Characterization of the DELPhI System in Assessing Brain's Functionality in Different Neurological Disorders

Brain network plasticity evaluation has been shown extensively essential for understanding and monitoring of brain functional changes and brain disorders. However, existing clinically used imaging methods are unable to robustly indicate plasticity or plasticity changes. Therefore, there is a great need for developing such an imaging tool for brain functional evaluation. In basic neuroscience research plasticity evaluation is performed by conducting electrophysiological measurements in vivo. By using EEG - combined with TMS stimulation this methodology can be transformed into clinically used plasticity and connectivity assessment for evaluation of functional brain status. This study may thus introduce a novel, non-invasive and efficient method for brain functional imaging. DELPhI evaluation will offer a true multimodality imaging by combining EEG and TMS that allows a quantative objective and direct identification of disease assessment. There is a real unmet need for an accurate and objective evaluation that together with the common clinical practice will provide neurologists and psychiatrists a more definite and personalized treatment prescription.

Studies integrating TMS with EEG (TMS-EEG) have shown that TMS produces waves of activity that reverberate throughout the cortex and that are reproducible and reliable thus providing direct information about cortical excitability and connectivity with excellent time resolution. By evaluating the propagation of evoked activity in different behavioral states and in different tasks, TMS-EEG has been used to causally probe the dynamic effective connectivity of human brain networks. When applying the TMS coil above the motor cortex, a cascade effect called the motor-evoked potential (MEP), is initiated. The MEP is measurable at peripheral muscles. The Motor cortex is a brain structure located between the frontal and parietal cortices. Pyramidal neurons in the motor cortex, upper motor neuron going through the brain stem, send signals to lower motor neuron in the spinal cord which stimulate muscle fibers. TMS stimulus to the Motor cortex evokes a brain response which propagates to different brain regions in addition to the peripheral limb muscles [20]. An important feature of TEP topography is that even though only one cortical hemisphere is stimulated, bihemispheric EEG evoked responses are evoked with different features. TMS-evoked activity propagates from the stimulation site ipsilaterally via association fibers and contralaterally via transcallosal fibers and to subcortical structures via projection fibers. These TMS-evoked cortical potentials (TEPs) last for up to 300 ms in both the vicinity of the stimulation as well as in remote interconnected brain areas reflect long term changes in cortical network excitation-inhibition balance refeed to as brain network plasticity. A single TMS pulse delivered over the primary motor cortex (M1) results in a sequence of positive and negative EEG peaks at specific latencies (i.e., P25, N45, P70, N100, and P180).

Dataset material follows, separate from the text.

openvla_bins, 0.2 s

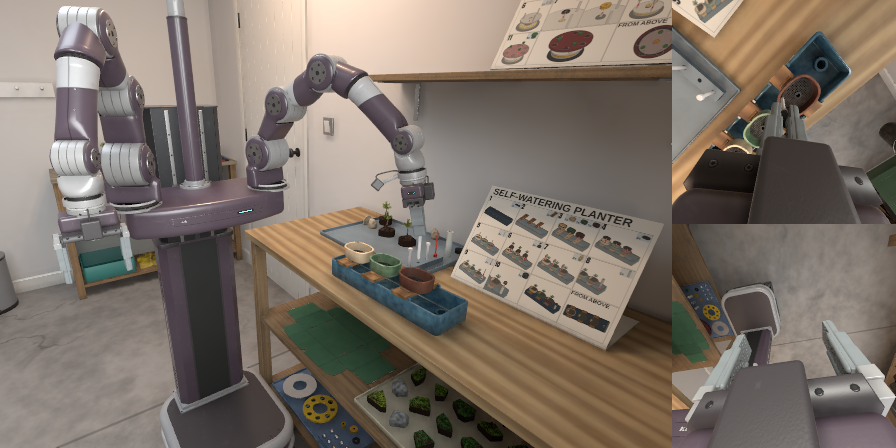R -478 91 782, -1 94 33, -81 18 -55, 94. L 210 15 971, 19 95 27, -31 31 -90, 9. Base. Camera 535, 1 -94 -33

In this study a wide population of subjects will be recruited. this population will include different neurological conditions and healthy subjects, arriving to the Hyperbaric center at Asaf-Harophe hospital. Each subject will be tested once before treatment initiation and subsequent tests will be performed also after treatment termination or at follow up time points. Each evaluation will last up to 90 minutes and will include affixed stimulation protocol ranging Up to 1000 TMS pulses, with intensities between 60-130% of motor threshold (MT). Inter-stimuli frequency will change from 0.01 up to 20 Hz.Existing clinical data such as MRI scans, neurocognitive assessments and clinical evaluations will be collected out of patient files. EEG data recorded will be analyzed and corrolations to the clinical data will be tested.